4.1 Performing the Simulation-Based Test for Regression Coefficient
To test for a relationship between a response variable and a single quantitative explanatory variable, or a categorical variable with only two categories, we perform the following steps.
- Fit the model to the actual data and record the value of the regression coefficient \(b_1\), which describes the slope of the regression line (for a quantitative variable), or the difference between groups (for a categorical variable with 2 categories).
Repeat the following steps many (say 10,000) times, using a "for" loop:
Randomly shuffle the values (or categories) of the explanatory variable to create a scenario where there is no systematic relationship between the explanatory and response variable.
Fit the model to the shuffled data, and record the value of \(b_1\).
Observe how many of our simulations resulted in values of \(b_1\) as extreme as the one from the actual data. If this proportion is small, we have evidence that our result did not occur just by chance. If this value is large, it is plausible that the result we saw occurred by chance alone, and thus there is not enough evidence to say there is a relationship between the explanatory and response variables.
These steps are performed in the code below, using the example of price and acceleration time of 2015 cars.
4.1.1 Simulation-Based Hypothesis Test Example
Cars_M_A060 <- lm(data=Cars2015, LowPrice~Acc060)
b1 <- Cars_M_A060$coef[2] # record value of b1 from actual data
# perform simulation
b1Sim <- rep(NA, 10000) # vector to hold results
ShuffledCars <- Cars2015 # create copy of dataset
for (i in 1:10000){
#randomly shuffle acceleration times
ShuffledCars$Acc060 <- ShuffledCars$Acc060[sample(1:nrow(ShuffledCars))]
ShuffledCars_M<- lm(data=ShuffledCars, LowPrice ~ Acc060) #fit model to shuffled data
b1Sim[i] <- ShuffledCars_M$coef[2] # record b1 from shuffled model
}
Cars_A060SimulationResults <- data.frame(b1Sim) #save results in dataframe
Now that we've performed the simulation, we'll display a histogram of the sampling distribution for \(b_1\) when the null hypothesis of no relationship between price and acceleration time is true.

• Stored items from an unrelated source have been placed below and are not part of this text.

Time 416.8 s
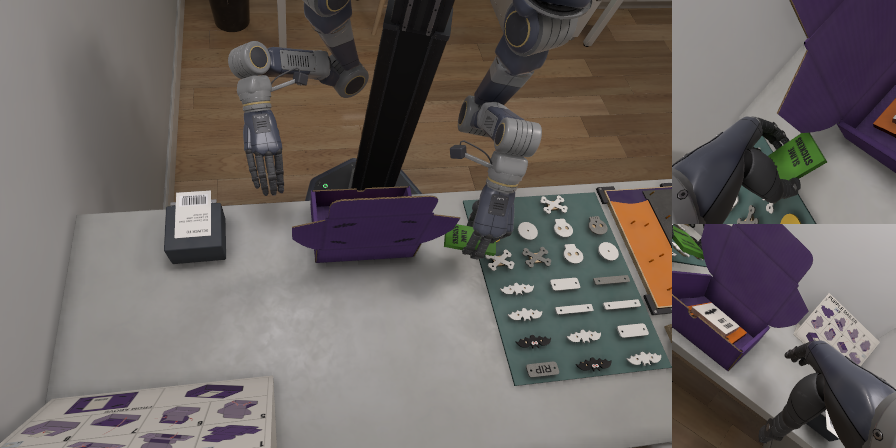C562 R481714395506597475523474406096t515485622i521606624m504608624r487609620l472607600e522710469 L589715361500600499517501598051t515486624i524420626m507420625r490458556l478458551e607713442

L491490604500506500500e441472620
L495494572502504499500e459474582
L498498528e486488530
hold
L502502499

b1 <- Cars_M_A060$coef[2] # record value of b1 from actual data
Cars_A060SimulationResultsPlot <- ggplot(data=Cars_A060SimulationResults, aes(x=b1Sim)) +
geom_histogram(fill="lightblue", color="white") +
geom_vline(xintercept=c(b1, -1*b1), color="red") +
xlab("Simulated Value of b1") + ylab("Frequency") +
ggtitle("Distribution of b1 under assumption of no relationship")
Cars_A060SimulationResultsPlot
We can calculate the p-value by finding the proportion of simulations with \(b_1\) values more extreme than the observed value of \(b_1\), in absolute value.
mean(abs(b1Sim) > abs(b1))
## [1] 0
4.2 Simulation-Based F-Test
When testing for a relationship between the response variable and a categorical variable with more than 2 categories, we first use the F-statistic to capture the maginitude of differences between groups. The process is similar to the one above, with the exception that we recored the value of F, rather than \(b_1\).
4.2.1 Simulation-Based F-Test Example
Cars_M_Size <- lm(data=Cars2015, LowPrice~Size)
Fstat <- summary(Cars_M_Size)$fstatistic[1] # record value of F-statistic from actual data
# perform simulation
FSim <- rep(NA, 10000) # vector to hold results
ShuffledCars <- Cars2015 # create copy of dataset
for (i in 1:10000){
#randomly shuffle acceleration times
ShuffledCars$Size <- ShuffledCars$Size[sample(1:nrow(ShuffledCars))]
ShuffledCars_M<- lm(data=ShuffledCars, LowPrice ~ Size) #fit model to shuffled data
FSim[i] <- summary(ShuffledCars_M)$fstatistic[1] # record F from shuffled model
}
CarSize_SimulationResults <- data.frame(FSim) #save results in dataframe
Create the histogram of the sampling distribution for \(F\).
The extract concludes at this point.